The system applies the quantum circuit to the quantum system and performs measurements on the quantum system to determine output information, eg, statistics of the quantum system (step 206). For example, the system includes, or possibly accesses, a quantum system, e.g., a quantum system comprising one or more qubits as shown in FIG. The circuit may be applied repeatedly to the initialized state of the quantum system. For each quantum circuit application, the system may perform respective measurements on the quantum system and use the measurement results to determine the output information of the quantum system. As an example, the system samples a subset of the quantum gates that define each quantum circuit, runs m runs of the quantum circuit on the quantum system of interest, and performs a computationally measured sequence of bitstrings {x ₁ ,x ₂ ,…,x _m }.

As explained above, in some implementations, the system may repeatedly sample subsets of quantum gates from a set of quantum gates, each sampled subset defining a respective quantum circuit. In such a case, the system may iteratively apply each sampled quantum circuit to the quantum system and, for each sampled circuit, determine the respective statistics of the quantum system on the quantum system. each measurement.

The system calculates output information of the quantum system, eg expected, eg exact or ideal statistics, based on applying the quantum circuit to the quantum system (step 208). For example, the system may use available computational techniques, eg classical computing techniques, to compute the output information of the quantum system after applying the quantum circuit to the quantum system.

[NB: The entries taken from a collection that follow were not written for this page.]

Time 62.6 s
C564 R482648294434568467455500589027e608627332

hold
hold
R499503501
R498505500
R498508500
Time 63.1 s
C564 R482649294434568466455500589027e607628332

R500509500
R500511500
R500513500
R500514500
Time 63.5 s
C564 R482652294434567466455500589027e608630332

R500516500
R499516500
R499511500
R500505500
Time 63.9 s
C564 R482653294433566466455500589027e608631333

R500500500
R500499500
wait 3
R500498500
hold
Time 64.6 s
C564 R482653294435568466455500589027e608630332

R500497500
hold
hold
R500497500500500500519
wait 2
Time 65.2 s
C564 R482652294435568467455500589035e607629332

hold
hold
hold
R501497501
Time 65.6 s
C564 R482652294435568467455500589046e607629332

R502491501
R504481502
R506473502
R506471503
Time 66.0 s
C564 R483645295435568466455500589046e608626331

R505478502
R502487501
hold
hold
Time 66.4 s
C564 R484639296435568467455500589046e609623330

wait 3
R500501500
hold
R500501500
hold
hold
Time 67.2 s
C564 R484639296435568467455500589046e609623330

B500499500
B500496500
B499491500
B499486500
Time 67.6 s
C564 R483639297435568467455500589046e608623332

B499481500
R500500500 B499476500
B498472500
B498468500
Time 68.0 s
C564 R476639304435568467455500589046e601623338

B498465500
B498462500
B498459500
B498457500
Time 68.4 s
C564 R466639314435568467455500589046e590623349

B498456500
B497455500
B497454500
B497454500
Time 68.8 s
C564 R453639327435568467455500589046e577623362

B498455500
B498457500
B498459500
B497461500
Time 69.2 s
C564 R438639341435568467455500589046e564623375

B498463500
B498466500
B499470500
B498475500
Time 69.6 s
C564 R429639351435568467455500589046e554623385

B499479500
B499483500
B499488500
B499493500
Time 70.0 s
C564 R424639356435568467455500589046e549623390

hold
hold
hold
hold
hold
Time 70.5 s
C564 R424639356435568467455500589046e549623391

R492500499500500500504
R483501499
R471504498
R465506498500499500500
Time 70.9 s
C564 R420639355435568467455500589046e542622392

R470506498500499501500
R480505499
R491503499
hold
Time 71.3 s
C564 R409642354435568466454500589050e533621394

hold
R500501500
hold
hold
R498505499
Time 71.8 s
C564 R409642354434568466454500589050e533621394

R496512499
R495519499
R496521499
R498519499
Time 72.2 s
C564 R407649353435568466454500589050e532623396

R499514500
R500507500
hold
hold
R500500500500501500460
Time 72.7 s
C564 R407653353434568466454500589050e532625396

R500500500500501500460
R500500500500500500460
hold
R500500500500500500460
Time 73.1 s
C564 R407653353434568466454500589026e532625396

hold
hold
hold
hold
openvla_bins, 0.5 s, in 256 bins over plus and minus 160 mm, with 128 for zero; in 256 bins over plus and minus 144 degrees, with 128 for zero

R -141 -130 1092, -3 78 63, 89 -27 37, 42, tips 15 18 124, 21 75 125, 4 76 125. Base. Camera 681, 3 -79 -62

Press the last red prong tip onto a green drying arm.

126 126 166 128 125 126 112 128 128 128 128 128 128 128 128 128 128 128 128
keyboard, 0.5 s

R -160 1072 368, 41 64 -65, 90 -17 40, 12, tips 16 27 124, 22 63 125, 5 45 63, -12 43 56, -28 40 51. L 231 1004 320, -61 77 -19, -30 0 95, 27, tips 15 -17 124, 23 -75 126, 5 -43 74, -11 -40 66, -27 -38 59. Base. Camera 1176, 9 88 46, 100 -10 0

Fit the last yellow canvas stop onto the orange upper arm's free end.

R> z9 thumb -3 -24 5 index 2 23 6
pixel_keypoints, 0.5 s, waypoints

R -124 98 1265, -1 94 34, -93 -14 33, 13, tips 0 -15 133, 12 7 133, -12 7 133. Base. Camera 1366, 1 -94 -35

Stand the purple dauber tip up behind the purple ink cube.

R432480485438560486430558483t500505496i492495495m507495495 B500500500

Continuing with the above example, to determine the output information of the quantum system, the system may also compute a set of probabilities {p(y _j )} corresponding to the probability of obtaining each possible bitstring y _j . good. As described above with respect to step 204, in some implementations the system may repeatedly sample a subset of quantum gates from the set of quantum gates, each sampled subset defining a respective quantum circuit. do. In such cases, the system may compute, for each sampled quantum circuit, a set of probabilities corresponding to the probability of obtaining each possible bitstring.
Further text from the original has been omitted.